# How Poker Odds Can Help You At The Poker Table

While a lot of people like to think of poker as a people game played with cards, the truth is that the game has become a lot more math-focused in the past few years. To succeed, grasping poker odds and other mathematical skills is necessary.

One of the most important aspects of poker math is poker odds. Knowing the odds of making certain hands or being dealt certain hands helps you make better decisions at the table. It gives you a mathematical basis for your game, so you’re not out there guessing what to do each time. We’re going to look at how poker odds work, how to use them, and the common poker odds you should remember.

## How Poker Odds Work

When calculating poker odds, we use what we know about the deck to calculate the likelihood of certain events happening. For example, there are 52 cards in a deck, so the chance that the first card that you’re dealt is the ace of diamonds is 1/52, or 1.92%. The essence of using poker odds is to extrapolate information from the available data. We commonly split poker odds into two main categories, preflop and postflop.

### Preflop

When discussing preflop odds, we look at the likelihood of being dealt a certain hand. If we ignore the suits, there are 169 different hand combinations, but the odds of you being dealt any specific hand isn’t 1/169. We can split preflop hands into three categories, paired hands, suited unpaired hands, and unsuited unpaired hands.
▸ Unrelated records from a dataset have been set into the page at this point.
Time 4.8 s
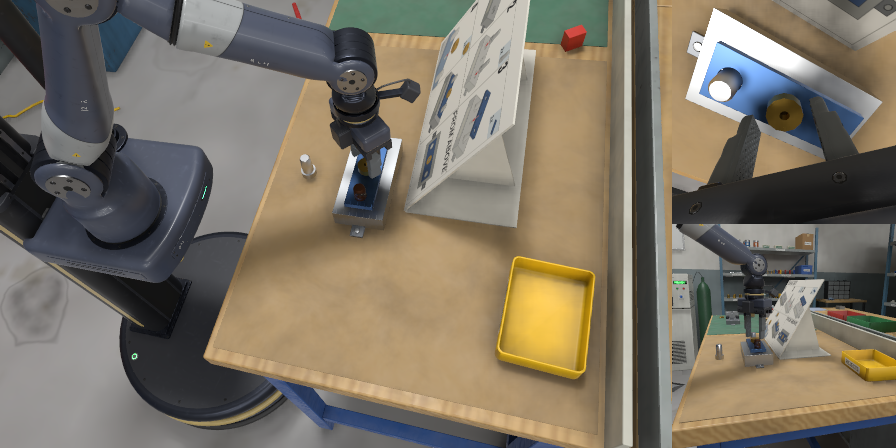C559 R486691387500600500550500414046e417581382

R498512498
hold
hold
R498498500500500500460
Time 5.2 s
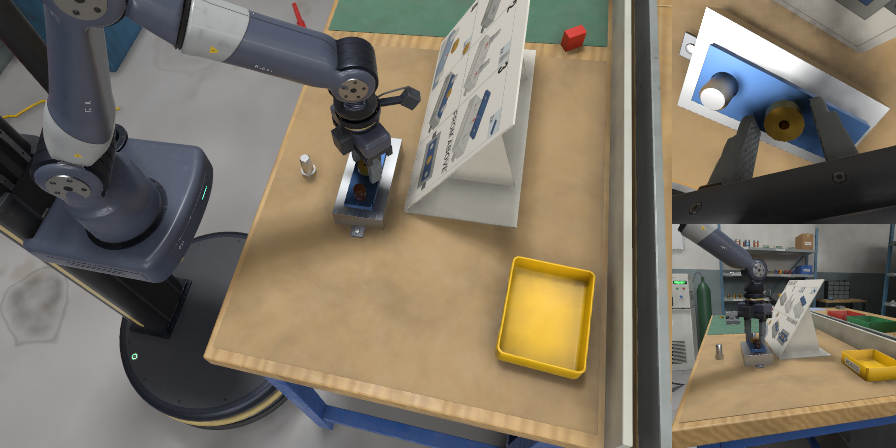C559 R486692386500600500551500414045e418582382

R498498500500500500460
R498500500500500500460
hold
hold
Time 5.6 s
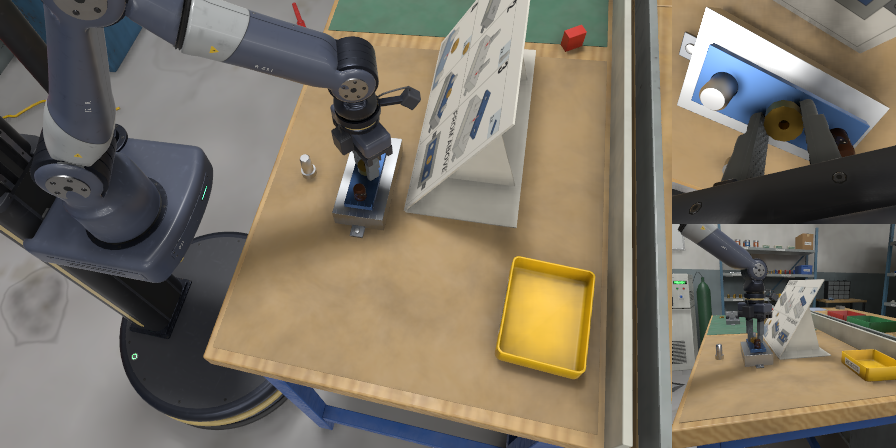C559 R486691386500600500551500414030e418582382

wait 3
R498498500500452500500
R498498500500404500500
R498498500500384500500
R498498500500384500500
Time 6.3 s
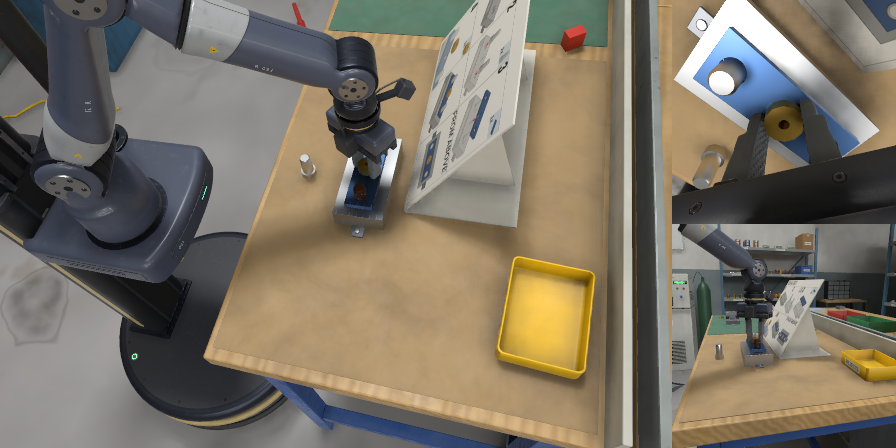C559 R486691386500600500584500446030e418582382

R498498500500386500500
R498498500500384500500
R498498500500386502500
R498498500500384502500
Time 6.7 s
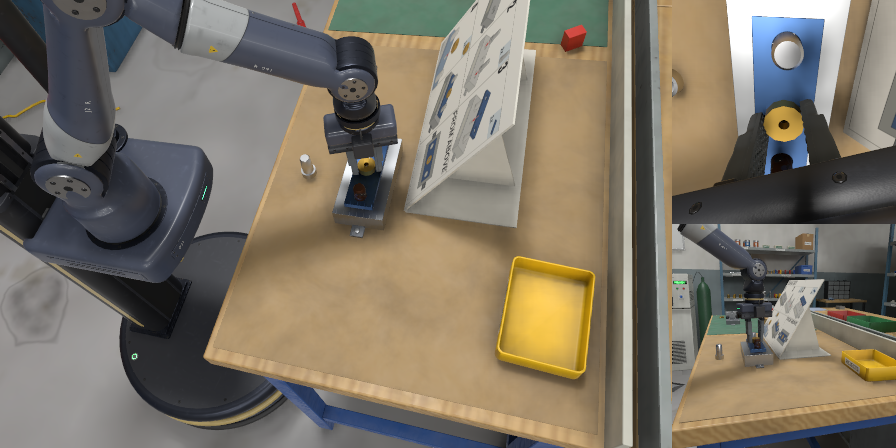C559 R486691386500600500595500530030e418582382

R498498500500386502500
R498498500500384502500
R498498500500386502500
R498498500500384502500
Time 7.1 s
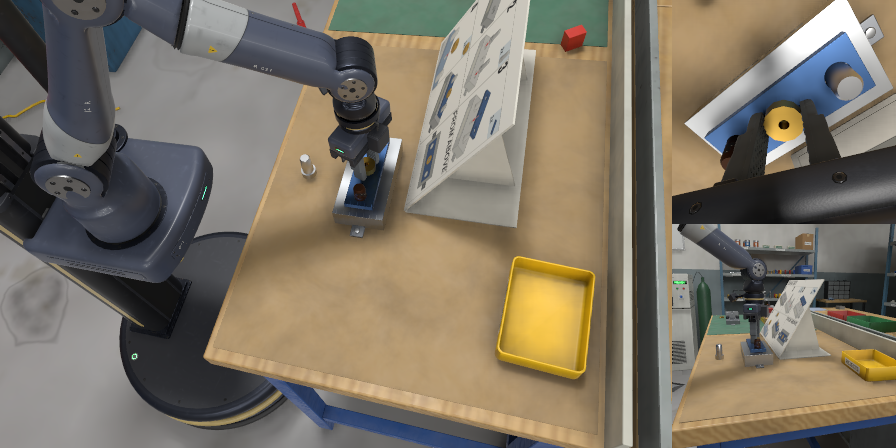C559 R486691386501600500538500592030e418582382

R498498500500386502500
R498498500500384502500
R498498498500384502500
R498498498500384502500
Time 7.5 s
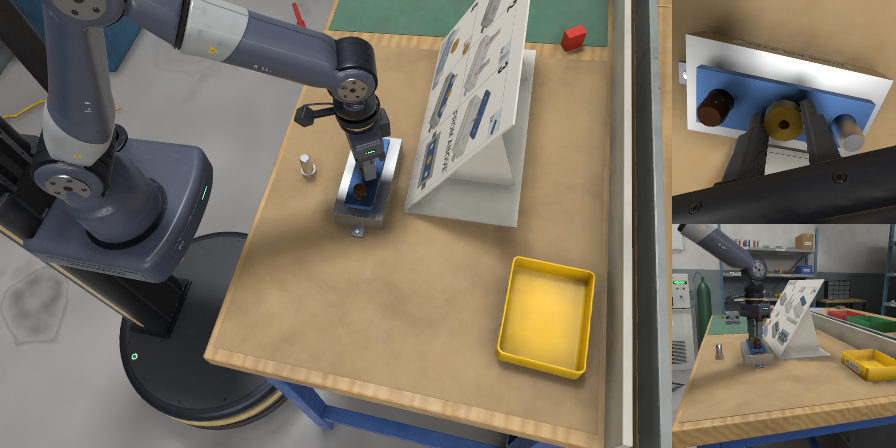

There are six combinations of each paired hand in the deck. If we take pocket aces as an example, here are all the possible combinations you can be dealt:

- A♣A♠
- A♣A♥
- A♣A♦️
- A♠A♥
- A♠A♦️
- A♦️A♥

There are four combinations of suited unpaired hands. One for each suit in the deck, and there are 12 different combinations of unsuited unpaired hands:

A♣K♦️, A♥K♣, A♣K♥, A♥K♠, A♣K♠, A♥K♦️, A♦️K♥, A♠K♣, A♦️K♠, A♠K♦️, A♦️K♣, A♠K♥.

This means it’s rarer to be dealt AKs than to be dealt aces!

Knowing these odds should impact how you view your opponent’s range. You’ll know that they’re 3x more likely to have an offsuit hand than a suited hand and 2.5x more likely to have an unpaired hand than a paired hand preflop.

### Postflop

When we look at postflop odds, we look at the odds of improving your hand or your opponent’s hand improving against you. When we get postflop, we have a little more information, as we know our two hole cards and the board cards. This reduces the number of unknown cards from 52 to 47 on the flop and 46 on the turn. This means that any card we haven’t seen has a 1/47 (2.12%) or 1/46 (2.17%) chance of appearing on the turn or river.

Knowing that each card has a roughly 2% chance of appearing next is all well and good, but we need to know how that relates to our hand. This is where counting our outs comes in.

## How to Count Your Outs

In poker, an “out” is considered to be any card that improves the strength of your hand. People commonly talk about outs when they have draws, but they also apply to made hands. To count your outs, all you have to do is count the number of specific cards that improve your hand.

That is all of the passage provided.